Say for example I wanted to take a list of ints and double each one (ignoring for the purpose of the example that I could just use map), but I also wanted to count up how many times the number '5' appears in the list.
So to do the doubling I could do this:
foo [] = []
foo (x:xs) = x * 2 : foo xs
So far so easy. But how can I also maintain a count of how many times x is a five? The best solution I've got is to use an explicit accumulator like this, which I don't like as it reverses the list, so you need to do a reverse at the end:
foo total acc [] = (total, reverse acc)
foo total acc (x:xs) = foo (if x == 5 then total + 1 else total) (x*2 : acc) xs
But I feel like this should be able to be handled nicer by the State monad, which I haven't used before, but when I try to construct a function that will fit the pattern I've seen I get stuck because of the recursive call to foo. Is there a nicer way to do this?

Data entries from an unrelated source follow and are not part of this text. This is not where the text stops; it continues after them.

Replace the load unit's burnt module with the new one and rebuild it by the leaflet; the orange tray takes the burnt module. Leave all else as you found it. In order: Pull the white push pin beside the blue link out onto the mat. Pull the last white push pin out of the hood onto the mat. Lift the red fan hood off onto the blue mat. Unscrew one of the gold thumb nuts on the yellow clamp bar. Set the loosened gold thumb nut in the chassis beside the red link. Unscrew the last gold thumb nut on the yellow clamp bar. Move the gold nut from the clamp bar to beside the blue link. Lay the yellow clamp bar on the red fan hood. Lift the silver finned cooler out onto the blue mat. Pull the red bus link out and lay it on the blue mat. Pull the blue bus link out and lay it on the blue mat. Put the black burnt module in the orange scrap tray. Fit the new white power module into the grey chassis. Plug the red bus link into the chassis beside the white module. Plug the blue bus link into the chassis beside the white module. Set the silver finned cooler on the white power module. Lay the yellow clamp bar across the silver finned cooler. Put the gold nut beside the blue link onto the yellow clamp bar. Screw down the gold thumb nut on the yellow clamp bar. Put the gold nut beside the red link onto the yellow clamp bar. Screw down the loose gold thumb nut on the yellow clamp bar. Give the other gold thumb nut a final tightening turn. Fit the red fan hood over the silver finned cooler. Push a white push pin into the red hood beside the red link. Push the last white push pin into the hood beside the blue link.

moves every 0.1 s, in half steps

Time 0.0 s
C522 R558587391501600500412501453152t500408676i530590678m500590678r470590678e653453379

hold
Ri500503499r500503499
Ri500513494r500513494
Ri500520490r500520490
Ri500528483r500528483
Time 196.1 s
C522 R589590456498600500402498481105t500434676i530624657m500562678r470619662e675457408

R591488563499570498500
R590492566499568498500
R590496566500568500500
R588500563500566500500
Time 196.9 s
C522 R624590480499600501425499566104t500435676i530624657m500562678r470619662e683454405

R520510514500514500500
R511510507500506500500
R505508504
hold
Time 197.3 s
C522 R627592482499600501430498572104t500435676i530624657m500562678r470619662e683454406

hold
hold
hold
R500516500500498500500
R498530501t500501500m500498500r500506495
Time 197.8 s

EDIT: I need this to work for very long lists, so any recursive calls need to be tail-recursive too. (The example I have here manages to be tail-recursive thanks to Haskell's 'tail recursion modulo cons').
Using State monad it can be something like:
foo :: [Int] -> State Int [Int]
foo [] = return []
foo (x:xs) = do
i <- get
put $ if x==5 then (i+1) else i
r <- foo xs
return $ (x*2):r
main = do
let (lst,count) = runState (foo [1,2,5,6,5,5]) 0 in
putStr $ show count
This is a simple fold
foo :: [Integer] -> ([Integer], Int)
foo [] = ([], 0)
foo (x : xs) = let (rs, n) = foo xs
in (2 * x : rs, if x == 5 then n + 1 else n)
or expressed using foldr
foo' :: [Integer] -> ([Integer], Int)
foo' = foldr f ([], 0)
where
f x (rs, n) = (2 * x : rs, if x == 5 then n + 1 else n)
The accumulated value is a pair of both the operations.
Notes:
Have a look at Beautiful folding. It shows a nice way how to make such computations composable.
You can use State for the same thing as well, by viewing each element as a stateful computation. This is a bit overkill, but certainly possible. In fact, any fold can be expressed as a sequence of State computations:
import Control.Monad
import Control.Monad.State
-- I used a slightly non-standard signature for a left fold
-- for simplicity.
foldl' :: (b -> a -> a) -> a -> [b] -> a
foldl' f z xs = execState (mapM_ (modify . f) xs) z
Function mapM_ first maps each element of xs to a stateful computation by modify . f :: b -> State a (). Then it combines a list of such computations into one of type State a () (it discards the results of the monadic computations, just keeps the effects). Finally we run this stateful computation on z.